Learning how to grieve early, in smaller ways, could serve as a kind of preparation. Not to harden us, but to familiarize us with the terrain. Because adulthood doesn’t stop offering losses to practice on. Jobs end. Lives end. Relationships change. Friendships fade. Passions shift. Bodies fail. Parents age. Family structures rearrange themselves. Health becomes uncertain. Time feels increasingly finite. The list is, in fact, endless.

What changes—if we’re paying attention—is not the presence of grief, but our relationship to it. Whether we treat it as something to be avoided at all costs, or as a process we are allowed to learn.

The five stages of grief are often presented as a sequence, which is charming in the way optimistic diagrams tend to be. In practice, they behave more like a recurring cast of characters—entering, exiting, overlapping, occasionally staging an encore.

Denial shows up as momentum. You’re busy. Things are fine. This is just how life works now. You’ll deal with it later.

Anger disguises itself as irritation, resentment, a low-grade fury at systems and schedules. Why does everything require so much maintenance? Why does stability feel exhausting?

Bargaining arrives dressed as self-improvement. If I optimize enough—my habits, my body, my career—I can outrun the losses. This is the stage most likely to be monetized. It is also where grief pretends to be solvable.

Depression doesn’t always announce itself as sadness.

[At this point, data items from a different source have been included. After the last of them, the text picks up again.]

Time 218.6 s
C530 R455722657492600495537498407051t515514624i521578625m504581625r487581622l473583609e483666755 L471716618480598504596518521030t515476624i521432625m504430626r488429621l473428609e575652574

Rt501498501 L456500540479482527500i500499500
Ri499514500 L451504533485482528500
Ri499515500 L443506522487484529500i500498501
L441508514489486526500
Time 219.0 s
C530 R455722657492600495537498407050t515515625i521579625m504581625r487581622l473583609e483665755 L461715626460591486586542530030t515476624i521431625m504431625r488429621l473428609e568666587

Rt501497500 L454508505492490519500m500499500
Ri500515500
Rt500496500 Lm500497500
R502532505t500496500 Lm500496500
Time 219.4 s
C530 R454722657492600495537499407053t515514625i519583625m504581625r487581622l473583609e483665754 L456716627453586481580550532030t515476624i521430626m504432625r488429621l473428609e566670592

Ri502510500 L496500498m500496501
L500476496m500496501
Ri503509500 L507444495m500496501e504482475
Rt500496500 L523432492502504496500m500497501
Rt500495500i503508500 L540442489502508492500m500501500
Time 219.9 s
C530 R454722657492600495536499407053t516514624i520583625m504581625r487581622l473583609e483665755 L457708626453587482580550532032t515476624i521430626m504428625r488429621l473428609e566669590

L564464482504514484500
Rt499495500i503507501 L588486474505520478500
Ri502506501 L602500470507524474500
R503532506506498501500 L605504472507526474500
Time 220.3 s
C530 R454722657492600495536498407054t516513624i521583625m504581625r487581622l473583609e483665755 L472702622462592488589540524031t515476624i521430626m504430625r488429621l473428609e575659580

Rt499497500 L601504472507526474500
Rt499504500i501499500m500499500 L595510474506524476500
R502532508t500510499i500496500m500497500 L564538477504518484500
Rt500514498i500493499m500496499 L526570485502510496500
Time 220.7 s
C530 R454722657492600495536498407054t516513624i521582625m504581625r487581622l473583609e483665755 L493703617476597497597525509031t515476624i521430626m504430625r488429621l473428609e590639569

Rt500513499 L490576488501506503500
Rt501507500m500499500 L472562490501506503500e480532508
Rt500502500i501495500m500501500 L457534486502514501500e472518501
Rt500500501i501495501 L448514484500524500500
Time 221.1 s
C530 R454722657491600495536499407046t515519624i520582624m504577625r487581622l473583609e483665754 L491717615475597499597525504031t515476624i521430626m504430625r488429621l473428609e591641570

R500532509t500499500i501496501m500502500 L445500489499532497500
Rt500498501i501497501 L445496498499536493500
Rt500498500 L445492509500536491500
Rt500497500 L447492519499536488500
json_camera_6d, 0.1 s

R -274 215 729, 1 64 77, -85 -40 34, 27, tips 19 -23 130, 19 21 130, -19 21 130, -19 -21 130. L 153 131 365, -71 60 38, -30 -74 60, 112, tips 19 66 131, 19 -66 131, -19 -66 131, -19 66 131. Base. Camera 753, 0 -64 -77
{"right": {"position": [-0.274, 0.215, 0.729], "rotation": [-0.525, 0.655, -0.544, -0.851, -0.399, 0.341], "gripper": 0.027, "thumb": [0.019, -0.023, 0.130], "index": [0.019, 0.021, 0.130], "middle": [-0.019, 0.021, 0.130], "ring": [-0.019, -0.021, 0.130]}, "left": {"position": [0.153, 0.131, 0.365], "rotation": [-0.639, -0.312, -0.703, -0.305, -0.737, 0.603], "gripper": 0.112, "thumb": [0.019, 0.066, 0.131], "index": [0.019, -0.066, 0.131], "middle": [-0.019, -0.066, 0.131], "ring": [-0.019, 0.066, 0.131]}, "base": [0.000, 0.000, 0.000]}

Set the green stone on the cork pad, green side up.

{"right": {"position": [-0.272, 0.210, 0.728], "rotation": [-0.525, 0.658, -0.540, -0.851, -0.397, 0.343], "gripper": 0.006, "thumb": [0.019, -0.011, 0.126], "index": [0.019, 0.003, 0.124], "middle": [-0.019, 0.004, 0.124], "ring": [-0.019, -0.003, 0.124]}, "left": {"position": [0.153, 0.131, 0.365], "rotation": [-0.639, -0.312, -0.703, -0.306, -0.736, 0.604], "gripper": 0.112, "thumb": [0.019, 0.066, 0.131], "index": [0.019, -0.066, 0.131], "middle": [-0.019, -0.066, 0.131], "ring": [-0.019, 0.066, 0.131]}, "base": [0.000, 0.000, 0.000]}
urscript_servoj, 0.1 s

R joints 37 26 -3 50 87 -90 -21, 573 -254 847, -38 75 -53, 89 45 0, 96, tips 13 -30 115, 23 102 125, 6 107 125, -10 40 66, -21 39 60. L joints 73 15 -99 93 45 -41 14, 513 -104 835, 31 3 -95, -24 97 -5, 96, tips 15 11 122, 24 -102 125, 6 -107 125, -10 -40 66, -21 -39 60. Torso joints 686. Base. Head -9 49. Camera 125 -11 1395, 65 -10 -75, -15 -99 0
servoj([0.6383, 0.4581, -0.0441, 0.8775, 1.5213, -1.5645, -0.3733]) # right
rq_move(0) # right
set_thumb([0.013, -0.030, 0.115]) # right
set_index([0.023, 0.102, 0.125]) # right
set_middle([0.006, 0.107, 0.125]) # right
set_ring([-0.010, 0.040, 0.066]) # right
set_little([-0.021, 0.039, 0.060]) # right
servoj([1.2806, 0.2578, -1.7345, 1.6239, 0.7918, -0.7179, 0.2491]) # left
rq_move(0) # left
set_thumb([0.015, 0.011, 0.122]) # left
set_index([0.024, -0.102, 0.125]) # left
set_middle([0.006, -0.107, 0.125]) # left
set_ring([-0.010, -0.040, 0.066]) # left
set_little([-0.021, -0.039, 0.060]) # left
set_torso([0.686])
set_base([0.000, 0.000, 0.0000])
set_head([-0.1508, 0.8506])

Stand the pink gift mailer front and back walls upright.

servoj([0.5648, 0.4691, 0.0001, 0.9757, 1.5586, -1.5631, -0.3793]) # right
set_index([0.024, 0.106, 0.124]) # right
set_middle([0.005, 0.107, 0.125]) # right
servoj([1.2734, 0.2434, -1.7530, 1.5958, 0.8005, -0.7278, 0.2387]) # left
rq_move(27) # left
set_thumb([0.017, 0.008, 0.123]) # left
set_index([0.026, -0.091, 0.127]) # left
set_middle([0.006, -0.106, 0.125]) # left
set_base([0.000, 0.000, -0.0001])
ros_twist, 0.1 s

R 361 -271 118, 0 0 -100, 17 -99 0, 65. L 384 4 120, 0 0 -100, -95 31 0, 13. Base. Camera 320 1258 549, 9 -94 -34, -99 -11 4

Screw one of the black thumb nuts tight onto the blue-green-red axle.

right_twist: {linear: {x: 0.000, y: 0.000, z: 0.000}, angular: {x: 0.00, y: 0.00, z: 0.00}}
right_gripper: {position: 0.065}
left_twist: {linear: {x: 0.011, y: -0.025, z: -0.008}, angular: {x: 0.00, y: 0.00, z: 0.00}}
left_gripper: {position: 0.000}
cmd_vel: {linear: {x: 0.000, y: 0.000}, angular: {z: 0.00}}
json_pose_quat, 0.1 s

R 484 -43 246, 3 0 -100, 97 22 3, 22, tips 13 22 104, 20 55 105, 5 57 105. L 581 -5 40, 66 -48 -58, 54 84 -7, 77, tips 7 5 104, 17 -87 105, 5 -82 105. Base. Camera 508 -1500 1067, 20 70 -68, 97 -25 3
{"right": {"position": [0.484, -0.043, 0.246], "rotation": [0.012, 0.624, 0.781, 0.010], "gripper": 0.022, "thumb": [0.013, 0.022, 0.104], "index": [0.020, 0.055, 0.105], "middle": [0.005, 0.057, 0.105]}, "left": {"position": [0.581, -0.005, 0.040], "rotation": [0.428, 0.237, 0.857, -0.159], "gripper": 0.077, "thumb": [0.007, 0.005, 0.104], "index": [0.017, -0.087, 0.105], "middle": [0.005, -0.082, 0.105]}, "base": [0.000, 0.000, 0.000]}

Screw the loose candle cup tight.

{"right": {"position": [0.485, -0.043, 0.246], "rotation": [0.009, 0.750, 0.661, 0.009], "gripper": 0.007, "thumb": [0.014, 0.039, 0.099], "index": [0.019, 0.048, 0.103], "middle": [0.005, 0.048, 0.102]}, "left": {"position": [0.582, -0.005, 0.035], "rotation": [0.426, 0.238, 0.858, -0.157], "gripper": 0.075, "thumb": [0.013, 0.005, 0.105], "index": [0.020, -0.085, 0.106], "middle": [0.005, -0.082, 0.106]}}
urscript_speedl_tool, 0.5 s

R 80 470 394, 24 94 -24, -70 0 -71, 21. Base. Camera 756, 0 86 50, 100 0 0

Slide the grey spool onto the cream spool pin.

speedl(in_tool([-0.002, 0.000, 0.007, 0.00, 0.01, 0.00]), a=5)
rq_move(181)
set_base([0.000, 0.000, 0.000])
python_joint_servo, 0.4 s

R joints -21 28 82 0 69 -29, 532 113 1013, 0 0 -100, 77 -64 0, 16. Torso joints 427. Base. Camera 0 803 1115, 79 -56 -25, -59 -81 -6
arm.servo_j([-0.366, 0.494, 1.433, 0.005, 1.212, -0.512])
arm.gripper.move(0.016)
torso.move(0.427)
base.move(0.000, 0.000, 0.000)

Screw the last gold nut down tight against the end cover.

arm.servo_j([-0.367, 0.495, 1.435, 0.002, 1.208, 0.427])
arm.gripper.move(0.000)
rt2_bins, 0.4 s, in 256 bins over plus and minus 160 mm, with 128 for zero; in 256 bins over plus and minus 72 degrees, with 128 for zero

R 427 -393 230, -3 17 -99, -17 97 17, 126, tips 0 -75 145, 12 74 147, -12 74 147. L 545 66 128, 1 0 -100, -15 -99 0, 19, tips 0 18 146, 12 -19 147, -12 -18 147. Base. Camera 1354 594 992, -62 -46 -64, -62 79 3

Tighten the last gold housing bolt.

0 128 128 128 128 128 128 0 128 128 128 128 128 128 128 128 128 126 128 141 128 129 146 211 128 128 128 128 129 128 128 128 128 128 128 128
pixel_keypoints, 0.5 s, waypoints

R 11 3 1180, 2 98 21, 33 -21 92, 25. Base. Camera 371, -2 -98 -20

Often it’s fatigue. The quiet realization that some things are not coming back—not because you failed to manage them properly, but because time has moved on without consulting you.

Acceptance, when it appears, is frequently misunderstood. It isn’t cheerfulness or closure. It’s the sober recognition that loss is not an interruption to adulthood, but one of its defining features.

None of this happens in order. You may accept one loss and deny another. You may bargain in the morning and feel furious by lunch. This is not a malfunction. It’s the curriculum.

What the stages don’t explain—what adulthood teaches eventually—is scale.

Grief doesn’t resolve itself by progressing neatly from one phase to the next. It doesn’t shrink with time. What changes is not the grief, but the life around it.

Psychologist Lois Tonkin describes this in what’s known as The Jar Model of Grief, or Growing Around Grief. Imagine grief as a marble inside a jar. At first, the jar is small. The marble takes up nearly all the space. It presses against every surface of your life.

Over time, the jar grows. Life expands—slowly, unevenly, often without permission. New relationships, routines, identities, losses, responsibilities. The marble remains the same size. What changes is proportion.

This is why grief can feel sudden years later. Not because you’ve failed to heal, but because the marble is still there. Sometimes it rests quietly at the bottom of the jar. Sometimes it rolls hard against the glass when something jolts the container.

Adulthood, then, is not the absence of grief, but the accumulation of jars. Loss stacks: jobs, friendships, versions of the self, time, certainty, health, parents, family structures. The list is long and, in practice, endless.

This is the missed education of early adulthood. We’re taught how to achieve, optimize, and endure—but rarely how to mourn. Rarely how to let loss be real without letting it be total. Rarely how to grow a life large enough to hold what will inevitably remain inside it.

Seen this way, adulthood isn’t something you conquer. It’s something you learn to carry.

The optimistic, curious child isn’t gone. She’s just buried. I reach for her still—beneath the layers of doubt and self-protection. And while there is no formula for becoming an adult, there are moments that remind you why it’s worth staying.

The first time you refuse to be treated poorly.

The first time you forgive someone who hasn’t earned it.

The moment you look in the mirror and recognize yourself—not as who you were supposed to be, but as who you are.

Grief doesn’t end.

Adulthood doesn’t resolve.

But a life can grow large enough to hold both.